On 02.03.22 15:16, Jonathan S. Katz wrote:
What are the reasons they are still purposely using it? The ones I have
seen/heard are:
- Using an older driver
- On a pre-v10 PG
- Unaware of SCRAM
Another reason is that SCRAM presents subtle operational issues in
distributed systems. As someone who is involved with products such as
pgbouncer and bdr, I am aware that there are still unresolved problems
and ongoing research in that area. Maybe they can all be solved
eventually, even if it is concluding "you can't do that anymore" in
certain cases, but it's not all solved yet, and falling back to the
best-method-before-this-one is a useful workaround.
I'm thinking there might be room for an authentication method between
plain and scram that is less complicated and allows distributed systems
to be set up more easily. I don't know what that would be, but I don't
think we should prohibit the consideration of "anything less than SCRAM".

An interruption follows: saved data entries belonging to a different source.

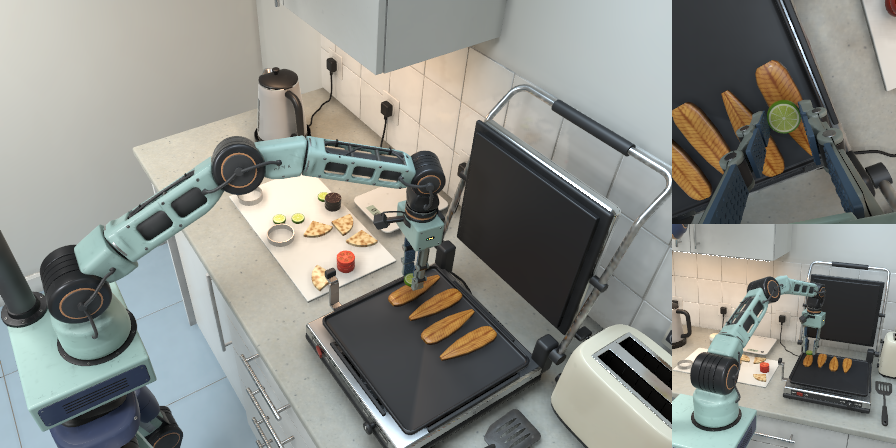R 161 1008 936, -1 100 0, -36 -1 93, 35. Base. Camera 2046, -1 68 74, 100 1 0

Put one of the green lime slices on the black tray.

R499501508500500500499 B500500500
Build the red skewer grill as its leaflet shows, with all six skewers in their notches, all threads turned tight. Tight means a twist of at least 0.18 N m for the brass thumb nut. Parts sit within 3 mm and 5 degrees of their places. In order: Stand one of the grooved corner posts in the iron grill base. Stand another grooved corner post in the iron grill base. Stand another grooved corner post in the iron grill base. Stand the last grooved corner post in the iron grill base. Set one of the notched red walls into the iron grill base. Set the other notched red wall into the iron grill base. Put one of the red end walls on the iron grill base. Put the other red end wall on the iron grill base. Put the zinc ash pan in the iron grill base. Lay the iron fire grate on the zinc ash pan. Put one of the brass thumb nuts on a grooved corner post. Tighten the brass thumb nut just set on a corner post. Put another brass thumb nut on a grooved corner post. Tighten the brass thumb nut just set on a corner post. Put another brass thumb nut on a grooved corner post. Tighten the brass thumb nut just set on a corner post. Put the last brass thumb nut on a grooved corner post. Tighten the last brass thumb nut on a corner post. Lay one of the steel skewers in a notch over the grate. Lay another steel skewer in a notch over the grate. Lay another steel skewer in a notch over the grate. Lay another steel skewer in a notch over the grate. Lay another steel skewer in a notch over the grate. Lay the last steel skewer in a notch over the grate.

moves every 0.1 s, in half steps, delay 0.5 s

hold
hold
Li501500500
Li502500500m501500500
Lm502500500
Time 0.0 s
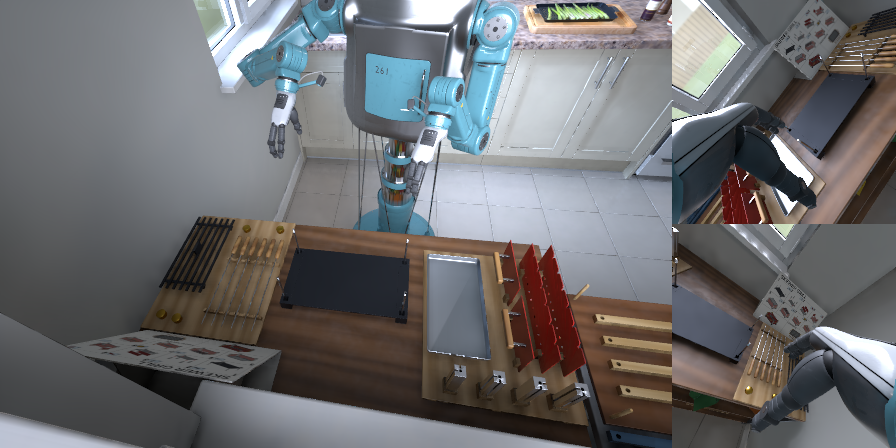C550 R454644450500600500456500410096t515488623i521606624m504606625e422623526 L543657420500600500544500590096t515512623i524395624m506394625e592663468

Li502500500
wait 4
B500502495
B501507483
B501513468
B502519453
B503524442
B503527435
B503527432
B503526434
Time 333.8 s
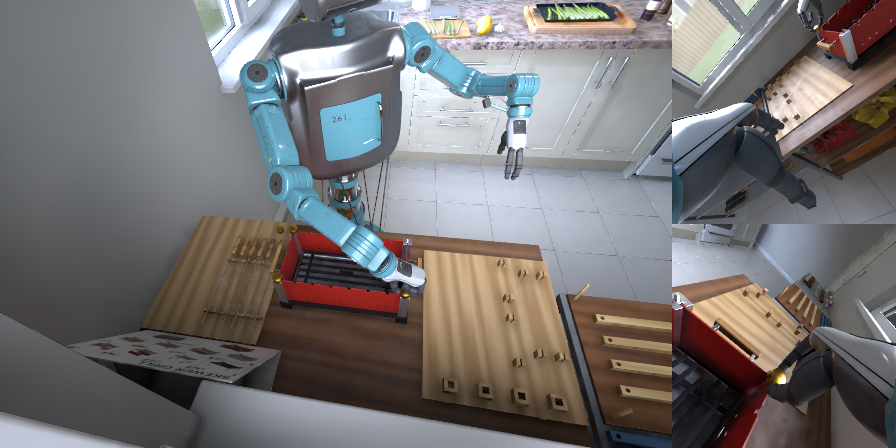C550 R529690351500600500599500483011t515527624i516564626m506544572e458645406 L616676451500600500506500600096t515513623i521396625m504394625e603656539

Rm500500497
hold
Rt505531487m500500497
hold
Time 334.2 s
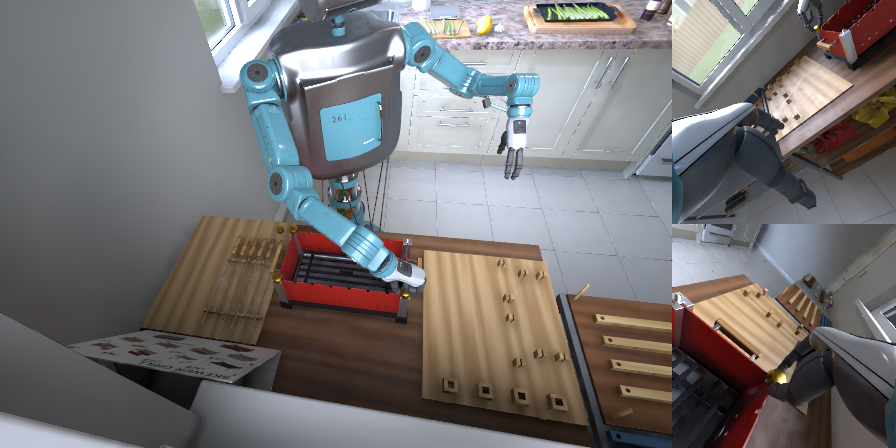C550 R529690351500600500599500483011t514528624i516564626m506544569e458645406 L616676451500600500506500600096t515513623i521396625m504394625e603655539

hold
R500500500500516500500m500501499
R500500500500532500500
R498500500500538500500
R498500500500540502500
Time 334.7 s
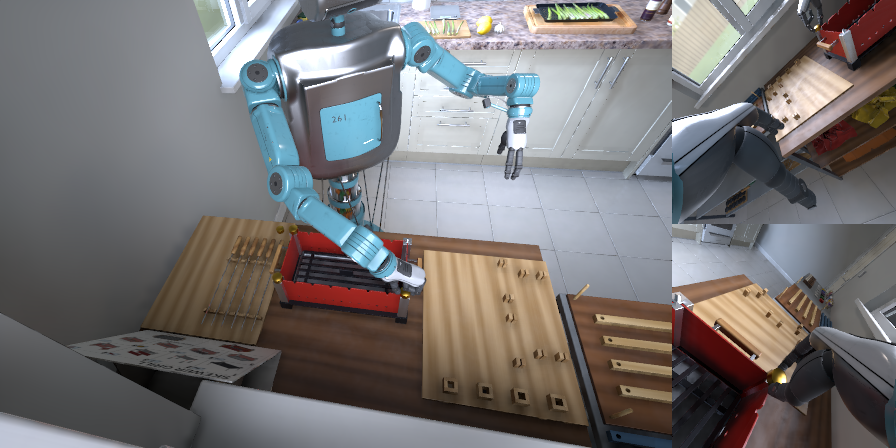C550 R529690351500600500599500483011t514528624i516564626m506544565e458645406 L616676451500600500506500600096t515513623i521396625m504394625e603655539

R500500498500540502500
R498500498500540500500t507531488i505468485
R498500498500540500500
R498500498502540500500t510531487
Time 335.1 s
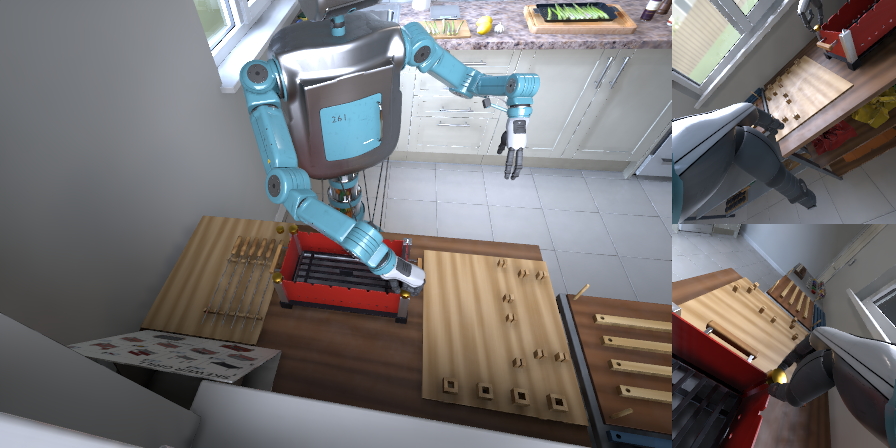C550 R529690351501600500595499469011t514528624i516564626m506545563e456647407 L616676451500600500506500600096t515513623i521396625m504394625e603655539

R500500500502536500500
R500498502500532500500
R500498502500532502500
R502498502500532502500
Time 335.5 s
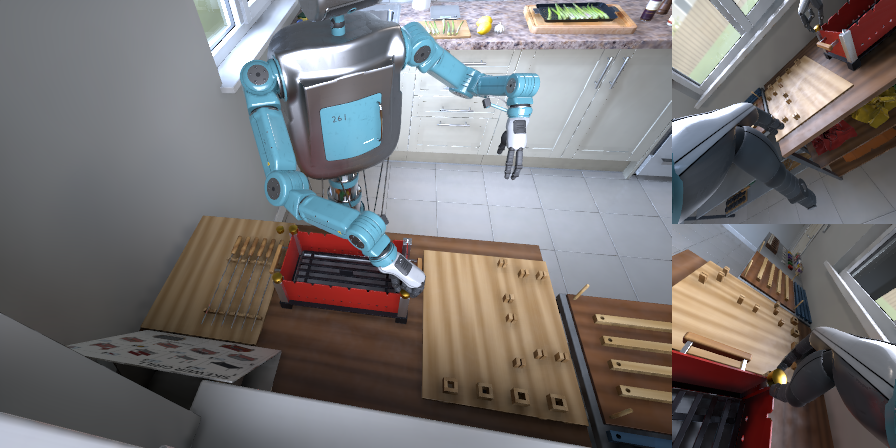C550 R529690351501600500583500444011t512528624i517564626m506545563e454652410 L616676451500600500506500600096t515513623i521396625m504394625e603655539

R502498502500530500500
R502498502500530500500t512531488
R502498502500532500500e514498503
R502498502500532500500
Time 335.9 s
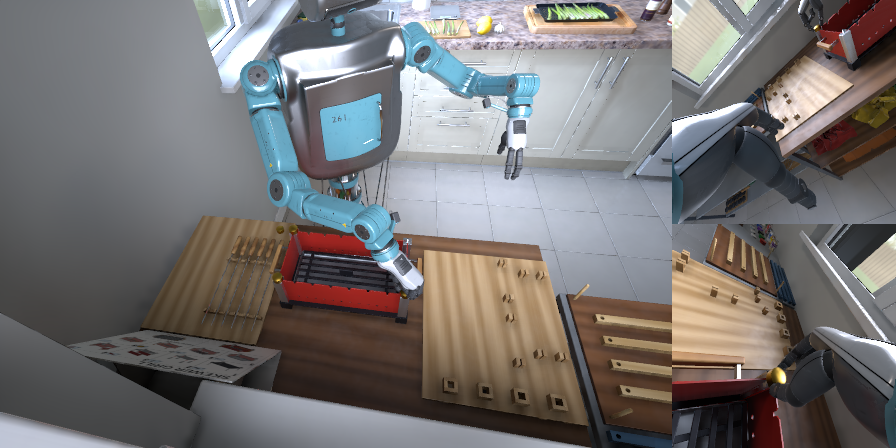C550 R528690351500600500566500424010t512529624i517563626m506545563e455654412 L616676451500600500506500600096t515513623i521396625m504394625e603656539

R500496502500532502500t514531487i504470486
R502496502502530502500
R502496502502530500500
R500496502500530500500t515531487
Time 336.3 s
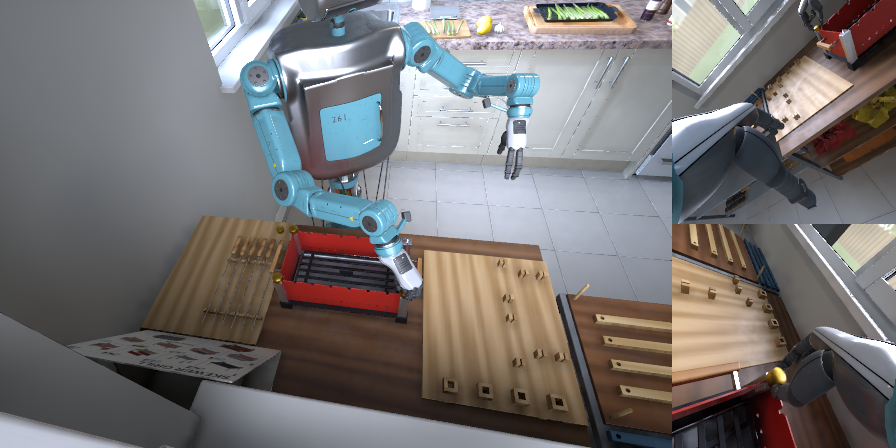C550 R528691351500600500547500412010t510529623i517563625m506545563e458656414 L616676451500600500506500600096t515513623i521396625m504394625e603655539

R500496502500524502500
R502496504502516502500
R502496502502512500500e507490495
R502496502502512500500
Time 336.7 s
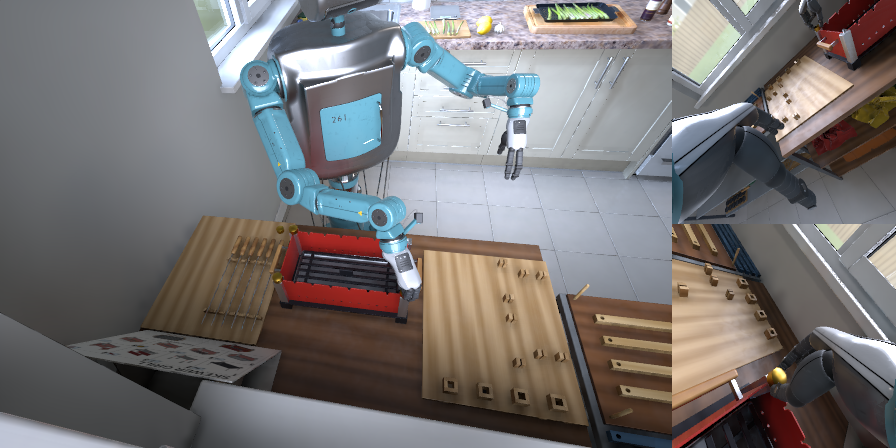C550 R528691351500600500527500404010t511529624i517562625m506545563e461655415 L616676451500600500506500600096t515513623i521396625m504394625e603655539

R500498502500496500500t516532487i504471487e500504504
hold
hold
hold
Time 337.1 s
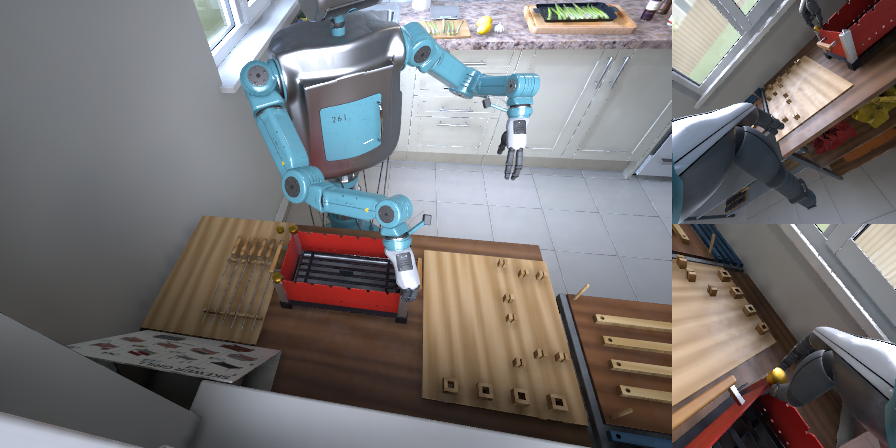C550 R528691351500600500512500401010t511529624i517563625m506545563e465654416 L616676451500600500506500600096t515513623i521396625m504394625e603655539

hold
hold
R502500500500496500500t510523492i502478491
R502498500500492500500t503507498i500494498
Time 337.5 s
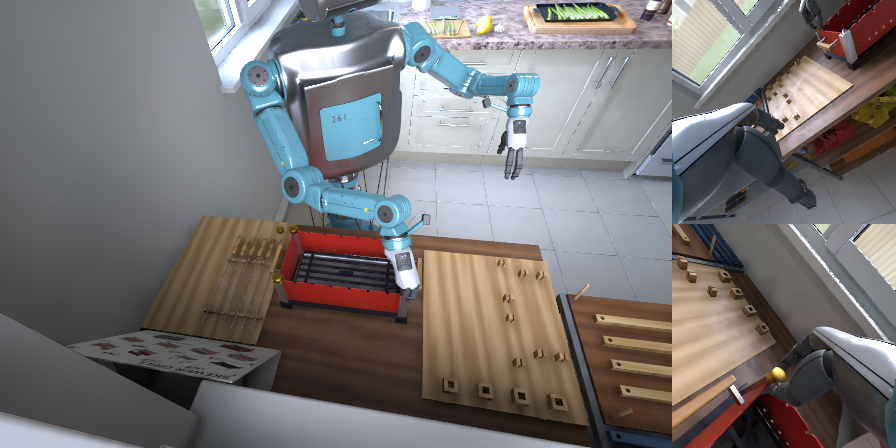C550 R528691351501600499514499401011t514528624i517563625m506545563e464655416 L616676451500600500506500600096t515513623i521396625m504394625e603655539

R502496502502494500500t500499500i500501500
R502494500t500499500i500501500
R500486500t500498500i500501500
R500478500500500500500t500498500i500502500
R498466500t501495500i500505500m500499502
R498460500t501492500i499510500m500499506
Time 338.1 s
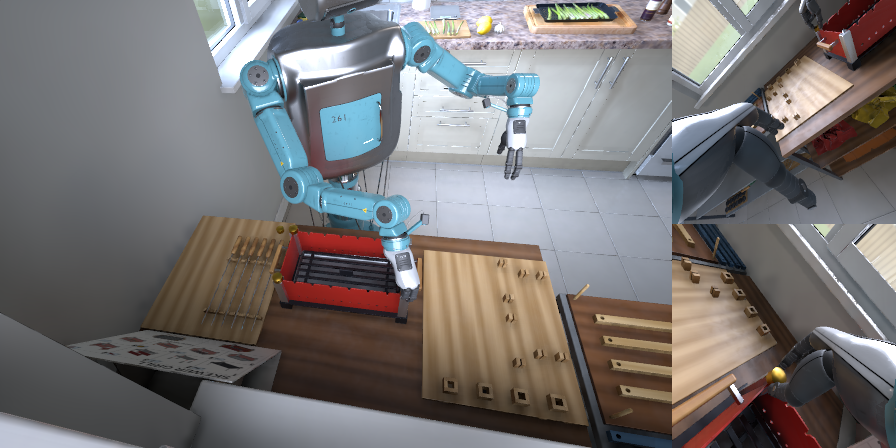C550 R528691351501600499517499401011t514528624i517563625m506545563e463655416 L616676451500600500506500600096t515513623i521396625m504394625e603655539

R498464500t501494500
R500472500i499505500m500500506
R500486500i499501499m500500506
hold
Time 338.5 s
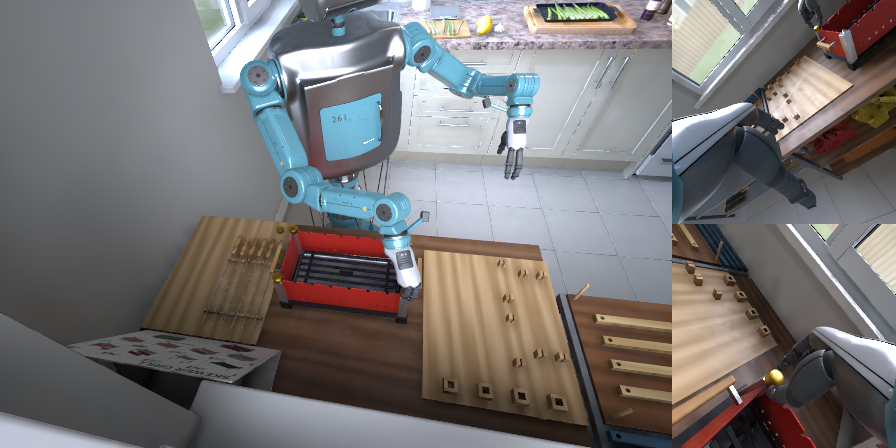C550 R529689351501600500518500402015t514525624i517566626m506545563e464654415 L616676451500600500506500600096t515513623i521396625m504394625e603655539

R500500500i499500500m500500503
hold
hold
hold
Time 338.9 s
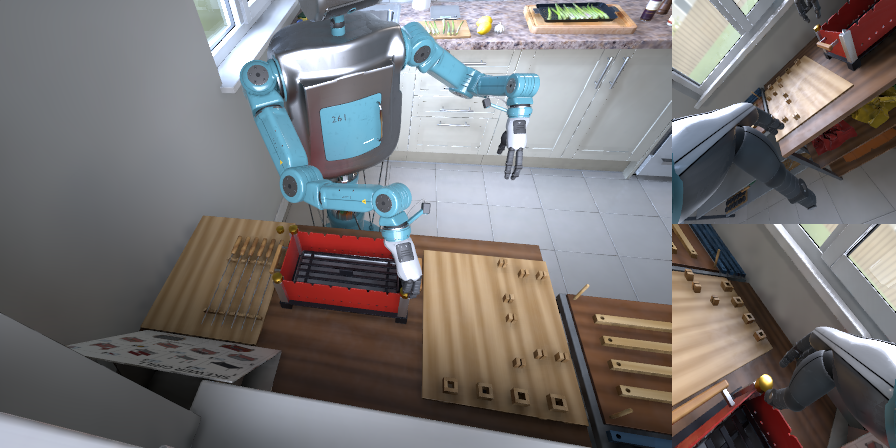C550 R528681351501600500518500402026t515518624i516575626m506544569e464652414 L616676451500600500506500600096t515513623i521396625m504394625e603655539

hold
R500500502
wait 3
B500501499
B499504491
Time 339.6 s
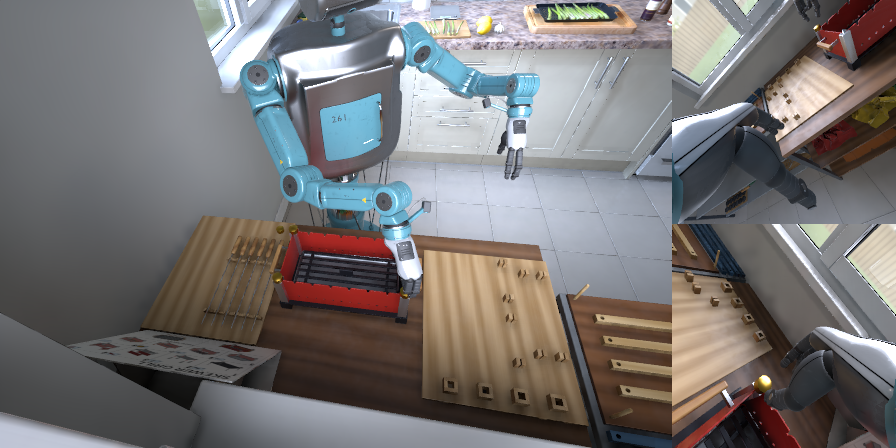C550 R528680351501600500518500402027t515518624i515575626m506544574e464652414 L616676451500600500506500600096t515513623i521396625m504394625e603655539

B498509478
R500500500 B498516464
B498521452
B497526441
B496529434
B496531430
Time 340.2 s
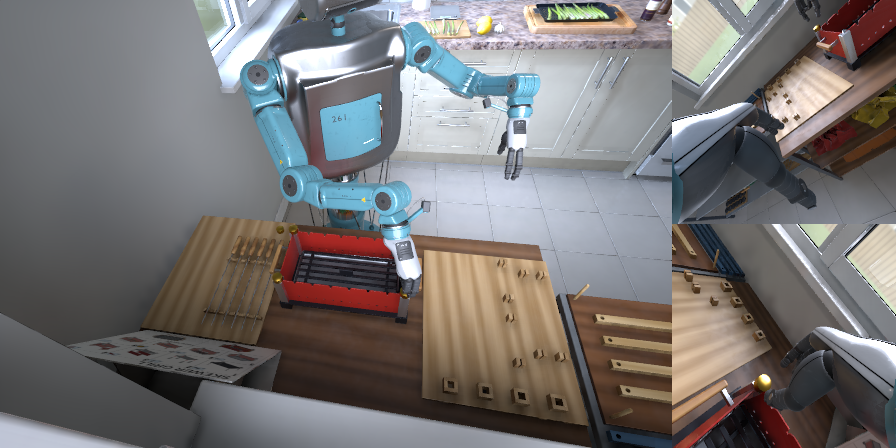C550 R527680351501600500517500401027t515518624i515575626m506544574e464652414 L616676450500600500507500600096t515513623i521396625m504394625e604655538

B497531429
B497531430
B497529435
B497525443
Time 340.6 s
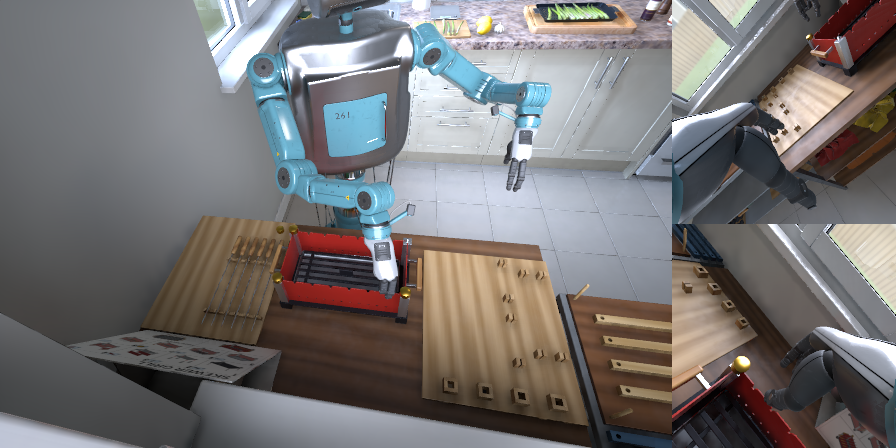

I notice that a lot of internet services are promoting "application
passwords" nowadays. I don't know the implementation details of that,
but it appears that the overall idea is to have instead of one
high-value password have many frequently generated medium-value
passwords. We also have a recent proposal to store multiple passwords
per user. (Obviously that could apply to SCRAM and not-SCRAM equally.)
That's the kind of direction I would like to explore.